Böyle bir durumda iki sonuç ortaya çıkabilir: 1. Bebeğin beyin ve sinir sistemi gelişimini sağlayacak yeterli protein olmaz 2. Ketonlar ortaya çıkar. Ketonlar yağ metabolizmasının ürünü olan asitlerdir ve bebeğin asit baz dengesini bazen de beyin gelişimini olumsuz yönde etkileyebilirler. Bu nedenle gebelikte karbonhidrattan fakir diyet önerilmez
Pirinç, un, bulgur gibi kompleks karbonhidrat kaynakları anne için enerji kaynağı olmasının yanı sıra B grup vitaminleri ve çinko, selenyum, krom, magnezyum gibi elementleri bol miktarda ihtiva eder.
PROTEİNLER Proteinler hücrelerin temel yapı taşlarıdır ve amino asit denen yapılardan oluşmuşlardır. Amino asitlerin bir kısmı vücutta diğer maddelerden üretilebilirken esansiyel amino asit adı verilen 8 tanesi vücutta üretilemez ve mutlaka besinler yoluyla dışarıdan alınmaları gerekir.
Hayvansal proteinler 6-8 amino asittin türünü de içerdiğinden komplet proteinler olarak adlandırılırlar ve beslenmede son derece önemlidirler. Proteinler saç telinden tırnağa kadar vücutta bulunan tüm hücrelerin yapı taşı oldukları gibi beyin ve sinir sisteminin gelişimi için de yaşamsal öneme sahiptirler.
Bu nedenle hamile kadınların günde 60-80 gr protein almaları önemlidir.
Protein ana kaynağı hayvansal gıdalardır. Et, kümes hayvanları ve balık komplet proteinler içerirler. Bunun yanı sıra süt ve süt ürünleri de hayvansal protein gereksiniminin karşılanması açısından yeterli olabilir.

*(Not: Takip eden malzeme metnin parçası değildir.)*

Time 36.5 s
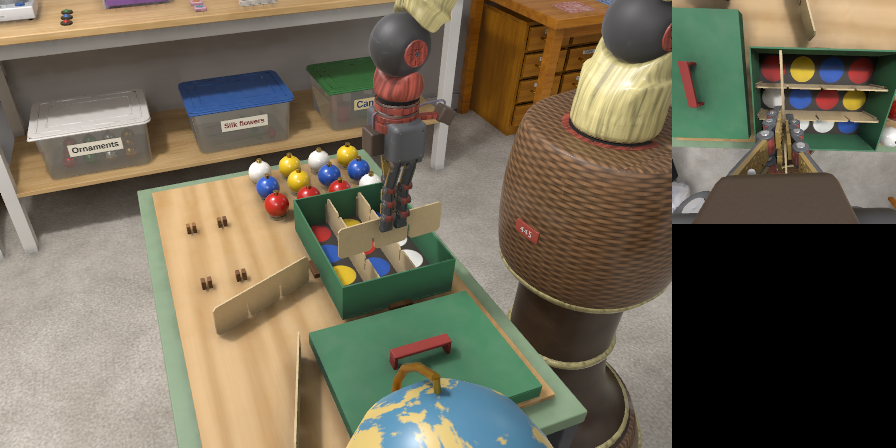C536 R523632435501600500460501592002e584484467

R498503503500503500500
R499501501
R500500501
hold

SÜT ve SÜT ÜRÜNLERİ Gebe bir kadın güçlü kemikler ve dişler için bebeğe gerekli olan kalsiyum ve diğer elementleri sağlamak amacıyla günde en az 1-2 bardak süt içmelidir. D vitamini takviyeli sütler varsa bu çok daha iyi olur.
Gaz ve hazımsızlık nedeniyle süt içilemeyen durumlarda bunun yerine peynir ya da yoğurt yenilebilir. Kalsiyum alımının yetersiz olması durumunda dışarıdan verilecek ilaçlar ile destek sağlanabilir.
Kemik ve diş gelişiminin ayrıca kas dokularının kasılma fonksiyonlarının sağlanmasında ve pıhtılaşma mekanizmasında kalsiyum minerali önemli rol oynamaktadır.
Bebeğin iskelet sistemi ve gelişimi için yeterli miktarda kalsiyum alınması gerekmektedir. En fazla kalsiyum içeren besinler; süt, peynir, yoğurt, kuru incir, kuru fasulye, karnı bahar, lahana, ıspanak, yumurta
Et, balık, kümes hayvanları, yumurta, kuru baklagiller bu gıdalar vitamin ve mineralin yanında protein de sağlarlar. Gebe kadında ve bebeğinde doku gelişimi ve yeni doku oluşumu için protein şarttır. Bu tür gıdalardan günde üç öğün alınmalıdır. Baklagiller öğünün protein değerini arttırmak için peynir, süt ya da etle birlikte alınabilirler.
VİTAMİNLER Hamile kadında pek çok vitamin ve minerali içeren ilaçları vermek rutin ancak gerekliliği hala tartışılan bir uygulamadır. Dengeli ve doğru beslenen hamile bir kadında dışarıdan vitamin desteği şart değildir.
En iyisi vitamin ve mineralleri doğal gıdalarla almaktır. Ancak demir ve folik asit bu durumun istisnasıdır.